I heard a murmur just now that the lady sent information to the National Assistance officer. I have asked for details of the case. I do not know where the lady went or what she did. I cannot say more than that I will look at the case.

The situation is that the National Assistance officers cannot take the place of a local authority or of a solicitor. They are not trained to inspect property or give legal advice, but they are trained to know about the general level of rents in a locality and to know a locality very well. They probably know as much about their locality from the point of view of rents and National Assistance as any hon. Member. Certainly, my local officers know more about the level of rents in Wallasey than I do.
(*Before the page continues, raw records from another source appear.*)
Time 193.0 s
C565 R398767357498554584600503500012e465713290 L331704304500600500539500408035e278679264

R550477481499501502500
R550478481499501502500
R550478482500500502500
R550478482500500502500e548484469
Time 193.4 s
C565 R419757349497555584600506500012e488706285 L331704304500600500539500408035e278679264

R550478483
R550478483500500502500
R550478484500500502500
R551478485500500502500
Therefore, they are very suitable people to say whether an increase is "flagrant" or not. If a case was "flagrant," they would pass it on to a local authority.

I must emphasise that in the last resort the only action open to an officer who has any doubt about the propriety of a rent increase made under this Act or otherwise is to advise the tenant about his remedies at law and, meanwhile, to withhold any increase in the rent allowance. This action obviously requires great circumspection if we are to avoid inconvenience and hardship to applicants, particularly if they are old and sick. It is not always easy to strike a balance in these affairs.
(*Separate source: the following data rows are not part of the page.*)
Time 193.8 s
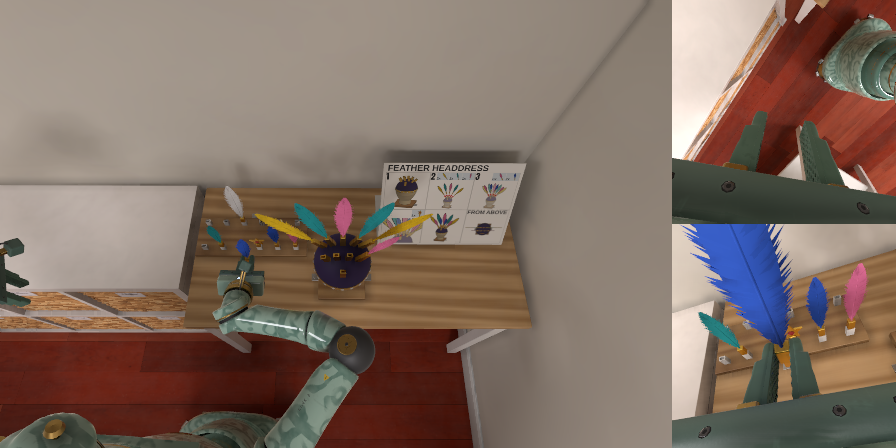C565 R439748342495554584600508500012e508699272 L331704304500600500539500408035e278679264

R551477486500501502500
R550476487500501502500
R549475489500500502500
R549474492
I answered certain questions in the House the other day. I hope the House realises how difficult it is to say at what precise point a National Assistance officer should say whether a tenant should go to the local authority or should not go. On the whole the officers do not do a bad job, but if any hon. Member has a case which he thinks has been neglected by a National Assistance officer, I hope he will write to me, and I will then see that the case is taken up and that the officer goes into it again. That should result in justice being done in any cases coming to the attention of hon. Members. Sooner or later, most of us have difficult cases brought to our attention.
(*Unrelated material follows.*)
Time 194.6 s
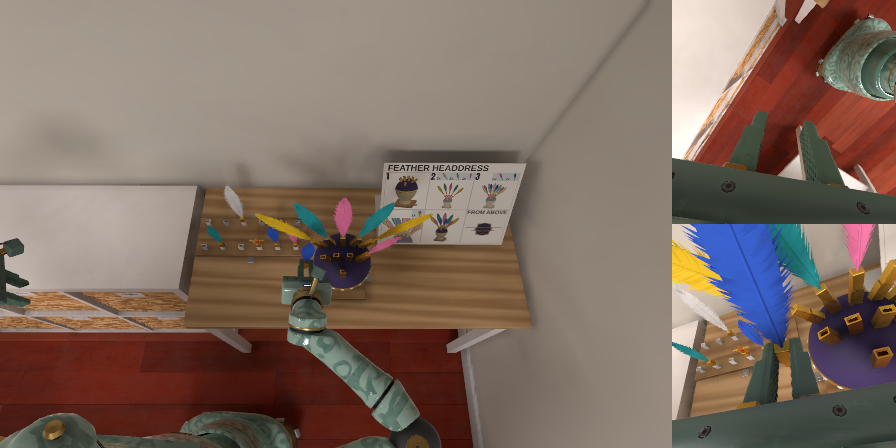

When she began, the hon. Lady referred to a letter in great detail. She said that the landlord was getting 7 per cent. extra and that it was swelling his profits, or something like that. I forget her exact phrase, but it was fairly severe. Leaving aside the friendly sentiments uttered about the former Minister of Housing and Local Government and myself, I should like to point out that that was not the view of her right hon. Friend the Member for Ebbw Vale (Mr. Bevan), who said that the Act was not generous to the landlord and that it was unfair. He used a vivid phrase—"a mouldy old turnip" or "an old mouldy turnip" or perhaps it was just "a turnip."

Mr. Skeffington

That was in respect of the good landlord.

Mr. Marples

If landlords are trying to take advantage of the provisions, I hope the instances will be brought to my notice, and I will then do all I can to ensure that injustices are remedied.

The Question having been proposed at Four o'Clock and the Debate having continued for half an hour, Mr. SPEAKER adjourned the House without Question put, pursuant to the Standing Order.

Adjourned at Half-past Four o'Clock.